Sponsored article: Robert Evans looks at Bank of England policy and renewed confidence in the markets
Back in early April, as the financial consequences of the Covid-19 pandemic became increasingly stark, I wrote about the extraordinary movements triggered in sterling money markets. I wanted to give readers an insight into market developments since then and how we have managed the Public Sector Deposit Fund (PSDF) through this uncertainty.
First and foremost, the “liquidity crunch” seems to be behind us. We had seen corporate institutions drawing down from their bank credit facilities to replace income streams which had all but dried up. In addition, these corporate clients were redeeming significant amounts from large institutional money market funds to meet this cash shortfall.
Furthermore, this was happening at the end of financial year which can often be a busier time for redemptions. From 12 to 20 March, sterling money market funds had outflows of around £25bn or 10% of their total assets, according to Andrew Hauser, executive director of markets at the Bank of England (BoE).
In this period of turbulence money market funds have a heightened duty to be fully transparent with shareholders. Local authorities can see a complete list of holdings on the PSDF’s website as well as the liquidity position of the fund and these are updated daily.
Since that nadir, we have seen client investments return to sterling low volatility net asset value (LVNAV) money market funds in greater volumes than before the crisis. Additionally, liquidity in these funds rose as fund managers recognised further uncertainties, particularly regarding the risk of a second spike in Covid-19 cases.
Nevertheless, after the various actions of the BoE and other central bank measures, sentiment within money markets has improved substantially. As well as a 65 basis point reduction in its official bank rate, the BoE has boosted its quantitative easing (QE) programme, committing £200bn in March and a further £100bn in June. This has underpinned prices and steadied the gilt market and, after similar measures from global central banks, money markets have stabilised.

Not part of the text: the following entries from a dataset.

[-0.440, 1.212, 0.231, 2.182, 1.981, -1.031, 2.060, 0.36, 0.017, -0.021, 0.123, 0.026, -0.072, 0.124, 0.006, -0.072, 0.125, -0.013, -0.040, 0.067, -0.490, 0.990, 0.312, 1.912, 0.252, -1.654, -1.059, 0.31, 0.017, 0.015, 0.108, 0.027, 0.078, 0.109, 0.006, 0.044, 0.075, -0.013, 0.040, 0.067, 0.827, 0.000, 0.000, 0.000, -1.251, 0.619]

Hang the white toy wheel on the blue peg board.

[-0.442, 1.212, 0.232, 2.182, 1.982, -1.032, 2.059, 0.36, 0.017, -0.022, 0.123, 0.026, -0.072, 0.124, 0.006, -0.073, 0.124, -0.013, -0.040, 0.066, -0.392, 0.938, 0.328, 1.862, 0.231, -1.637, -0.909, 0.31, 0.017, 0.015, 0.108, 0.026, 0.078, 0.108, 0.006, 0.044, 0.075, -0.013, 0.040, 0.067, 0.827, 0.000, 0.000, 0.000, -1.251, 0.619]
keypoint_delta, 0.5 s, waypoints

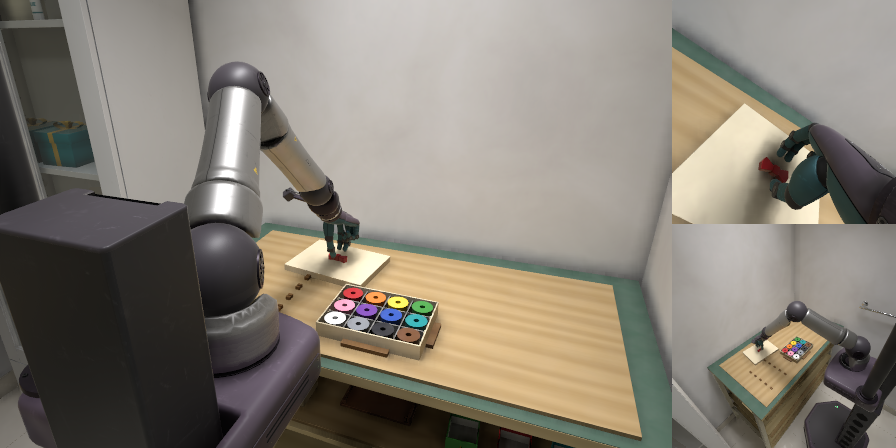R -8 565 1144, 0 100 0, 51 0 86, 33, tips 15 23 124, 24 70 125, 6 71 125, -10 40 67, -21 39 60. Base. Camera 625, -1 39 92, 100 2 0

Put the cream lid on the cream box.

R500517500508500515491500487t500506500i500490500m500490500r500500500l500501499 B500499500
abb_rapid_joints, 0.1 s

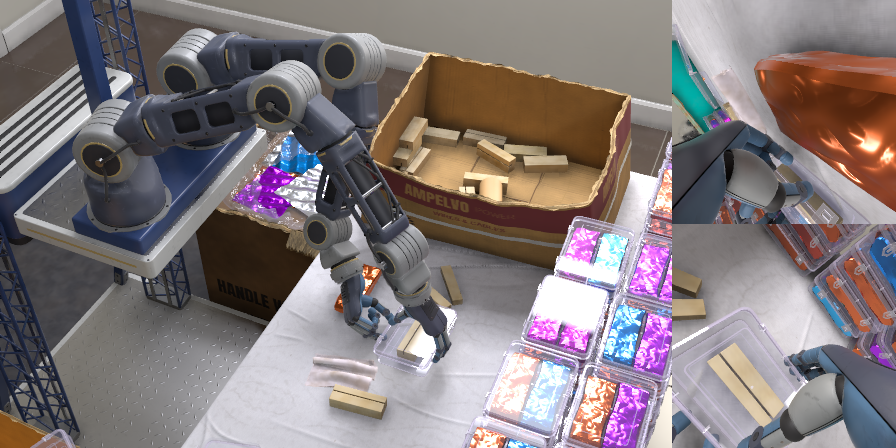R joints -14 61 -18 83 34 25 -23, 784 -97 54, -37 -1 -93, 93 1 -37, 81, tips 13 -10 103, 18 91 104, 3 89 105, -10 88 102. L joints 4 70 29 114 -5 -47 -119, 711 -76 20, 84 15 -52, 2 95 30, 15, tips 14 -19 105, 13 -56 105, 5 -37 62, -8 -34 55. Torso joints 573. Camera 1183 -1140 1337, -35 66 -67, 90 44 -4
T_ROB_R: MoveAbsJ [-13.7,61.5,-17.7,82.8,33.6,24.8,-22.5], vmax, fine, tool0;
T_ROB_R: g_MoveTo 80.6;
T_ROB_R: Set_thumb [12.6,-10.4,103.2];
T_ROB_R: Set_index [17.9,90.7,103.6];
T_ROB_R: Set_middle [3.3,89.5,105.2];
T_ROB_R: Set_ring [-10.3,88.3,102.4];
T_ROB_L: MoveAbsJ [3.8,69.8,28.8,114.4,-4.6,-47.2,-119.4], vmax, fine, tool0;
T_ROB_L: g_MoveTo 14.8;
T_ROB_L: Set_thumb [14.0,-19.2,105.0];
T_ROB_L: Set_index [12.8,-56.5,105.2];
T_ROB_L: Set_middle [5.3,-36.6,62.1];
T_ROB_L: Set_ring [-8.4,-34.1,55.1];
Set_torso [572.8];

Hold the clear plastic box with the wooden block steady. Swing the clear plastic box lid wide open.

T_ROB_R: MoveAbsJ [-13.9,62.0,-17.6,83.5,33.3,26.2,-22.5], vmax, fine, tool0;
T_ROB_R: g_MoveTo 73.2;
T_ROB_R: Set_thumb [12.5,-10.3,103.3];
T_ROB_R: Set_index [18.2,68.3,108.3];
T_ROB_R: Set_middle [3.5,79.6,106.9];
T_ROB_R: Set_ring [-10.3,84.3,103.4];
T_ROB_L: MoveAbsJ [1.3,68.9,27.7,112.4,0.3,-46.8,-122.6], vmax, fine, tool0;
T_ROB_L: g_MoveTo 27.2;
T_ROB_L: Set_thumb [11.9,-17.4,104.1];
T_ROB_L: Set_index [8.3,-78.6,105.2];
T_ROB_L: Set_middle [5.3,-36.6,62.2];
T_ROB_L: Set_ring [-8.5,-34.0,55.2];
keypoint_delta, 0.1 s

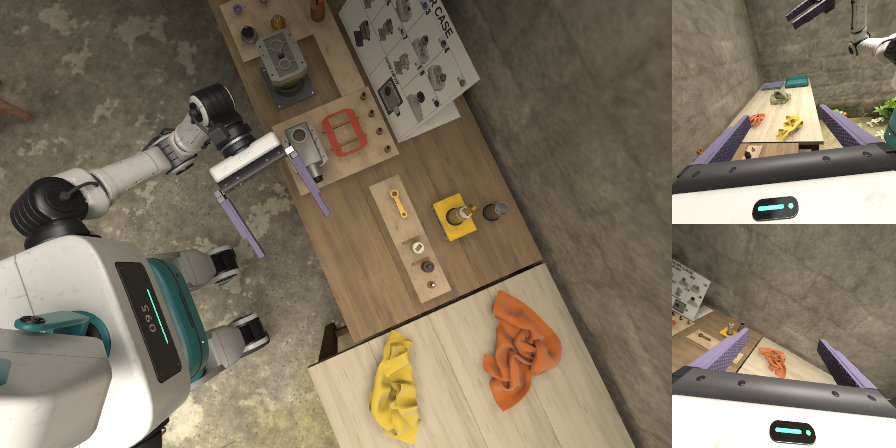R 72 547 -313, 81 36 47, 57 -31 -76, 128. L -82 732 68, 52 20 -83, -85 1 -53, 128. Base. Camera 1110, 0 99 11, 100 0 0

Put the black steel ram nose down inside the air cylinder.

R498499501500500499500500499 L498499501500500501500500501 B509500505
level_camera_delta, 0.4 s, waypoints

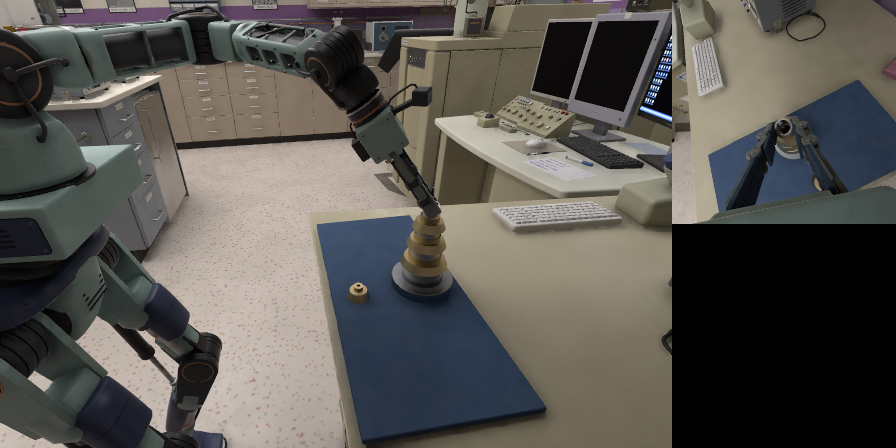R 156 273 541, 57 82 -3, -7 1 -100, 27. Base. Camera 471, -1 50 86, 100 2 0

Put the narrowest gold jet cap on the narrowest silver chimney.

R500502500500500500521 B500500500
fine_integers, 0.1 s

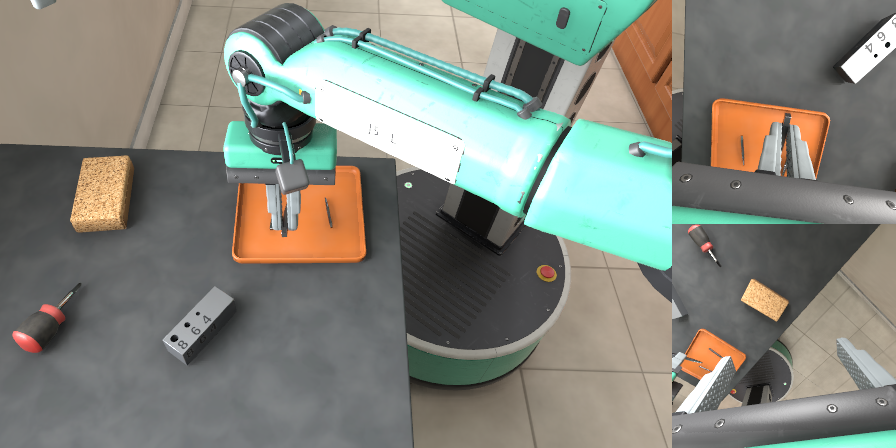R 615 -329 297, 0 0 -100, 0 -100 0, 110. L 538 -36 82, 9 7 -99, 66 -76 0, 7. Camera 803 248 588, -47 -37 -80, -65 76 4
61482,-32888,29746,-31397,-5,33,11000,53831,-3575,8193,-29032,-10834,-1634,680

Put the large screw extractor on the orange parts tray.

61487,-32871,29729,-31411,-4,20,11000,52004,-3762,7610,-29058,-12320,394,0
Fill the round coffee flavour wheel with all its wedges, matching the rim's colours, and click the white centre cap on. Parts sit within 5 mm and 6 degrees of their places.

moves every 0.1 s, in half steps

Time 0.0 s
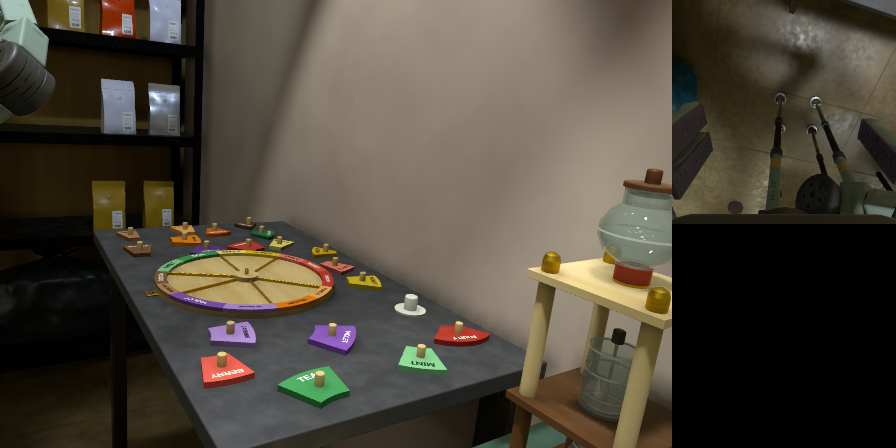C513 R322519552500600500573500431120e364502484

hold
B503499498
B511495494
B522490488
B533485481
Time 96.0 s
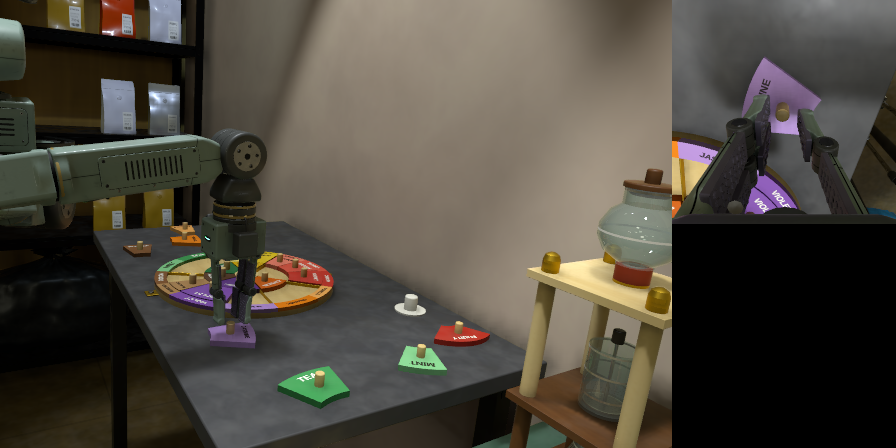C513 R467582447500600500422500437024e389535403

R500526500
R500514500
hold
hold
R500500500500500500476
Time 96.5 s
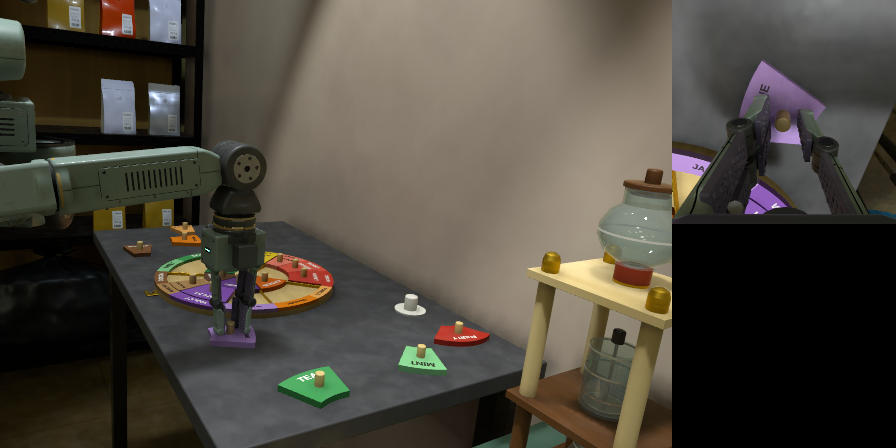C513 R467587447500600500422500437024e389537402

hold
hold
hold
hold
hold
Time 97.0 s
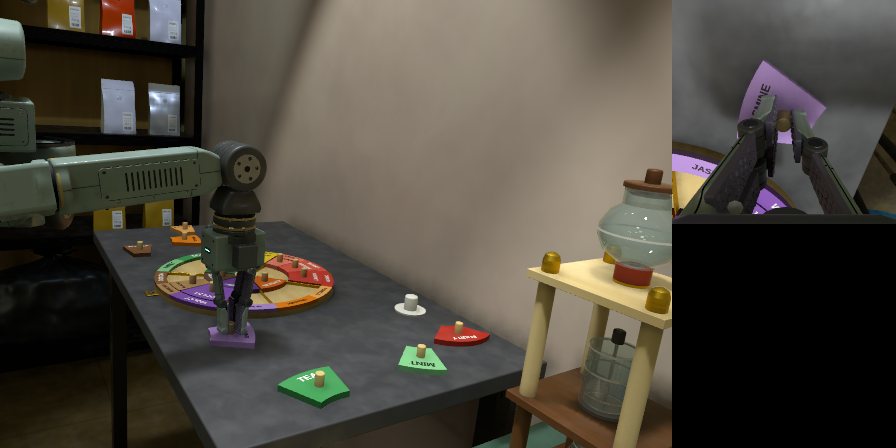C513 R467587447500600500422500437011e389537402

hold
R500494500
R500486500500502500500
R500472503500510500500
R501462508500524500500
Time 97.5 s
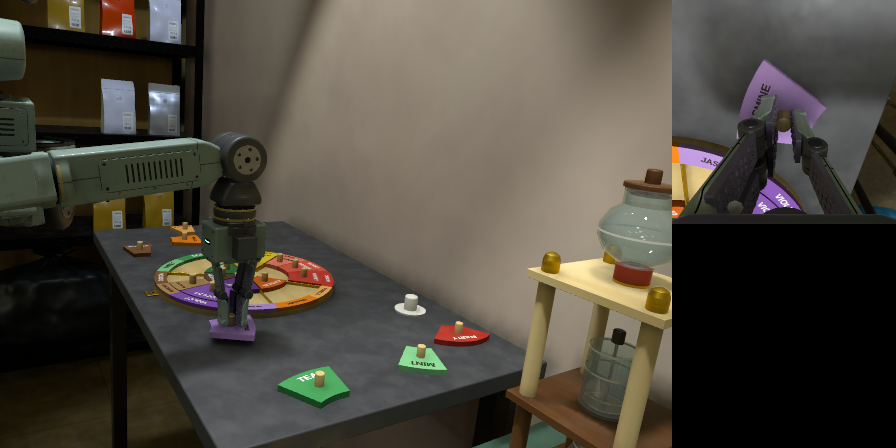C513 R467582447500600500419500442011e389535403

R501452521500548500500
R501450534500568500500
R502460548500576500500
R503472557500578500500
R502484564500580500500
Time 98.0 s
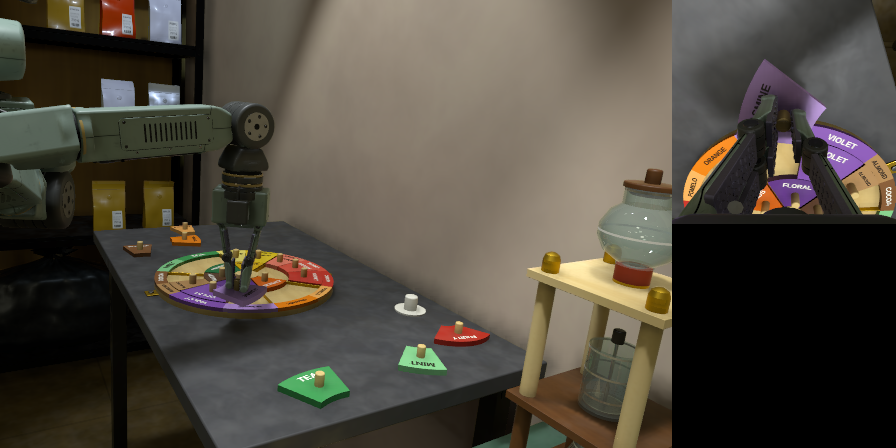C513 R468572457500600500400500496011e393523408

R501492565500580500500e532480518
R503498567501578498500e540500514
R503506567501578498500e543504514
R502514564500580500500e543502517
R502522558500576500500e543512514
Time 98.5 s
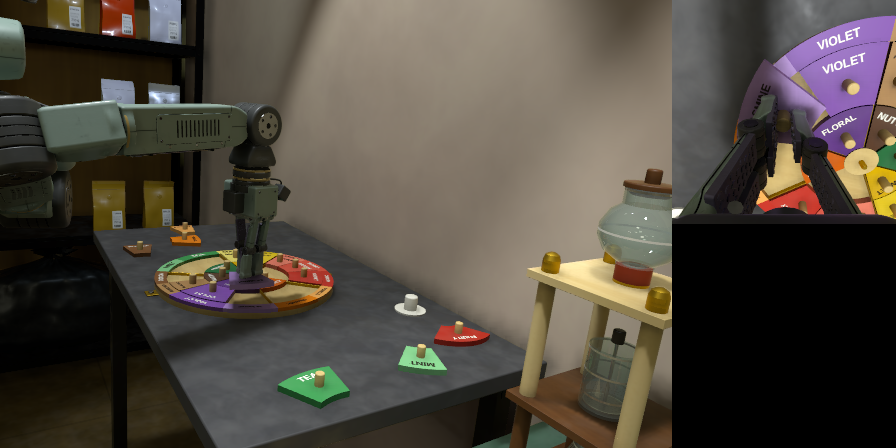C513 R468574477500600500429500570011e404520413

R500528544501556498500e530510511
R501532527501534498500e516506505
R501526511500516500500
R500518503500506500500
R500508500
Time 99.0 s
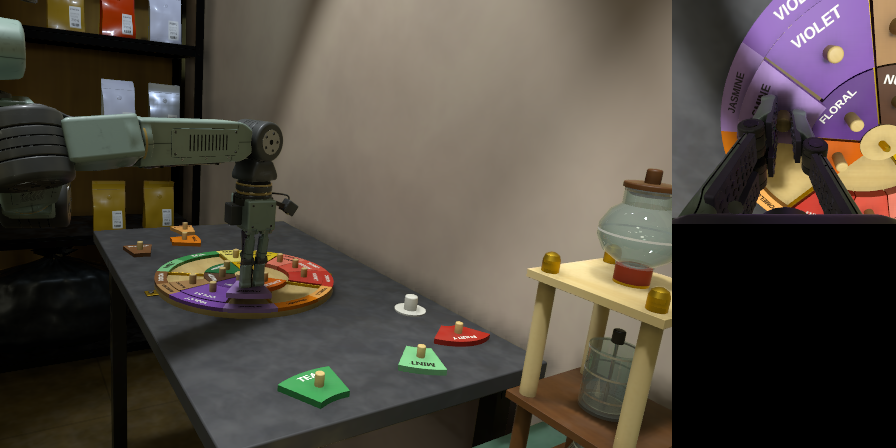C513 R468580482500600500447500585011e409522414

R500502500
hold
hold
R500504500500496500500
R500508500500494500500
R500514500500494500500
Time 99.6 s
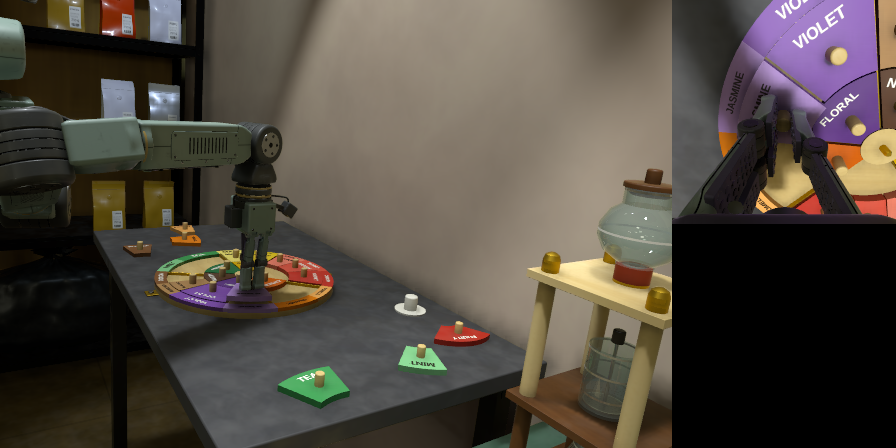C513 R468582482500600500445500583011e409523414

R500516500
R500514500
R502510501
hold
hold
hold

Renewed confidence is evident in the spread between the three-month sterling LIBOR rate and the sterling overnight indexed swap rate. This is the indicator we use to assess the perceived economic risk, monetary liquidity, and credit risk of the global financial banking system; stress in March and April widened the spread to 62 basis points. At the time of writing it has now fallen back to just 11 basis points, very close to the five-year average.
The removal of the liquidity premium, combined with huge central bank stimulus, has resulted in sharply lower yields over the last six weeks. Data releases indicating that the desired ‘V’ shaped recovery may not happen, and the pandemic could have structural after-effects, have compounded this movement.
With a watchful eye on potential fallout from ongoing Brexit negotiations, the BoE has subsequently opened the door to negative interest rates, something it has previously rejected. It did this by saying it was not ruling them in, or out, but was looking into their impact on the UK financial system.
This intervention spurred the forward market to price a negative Bank Rate within the next 12 months, and we saw the UK gilt curve turn negative for issues of up to seven years. The Treasury also issued a gilt on a negative yield, a first for the UK.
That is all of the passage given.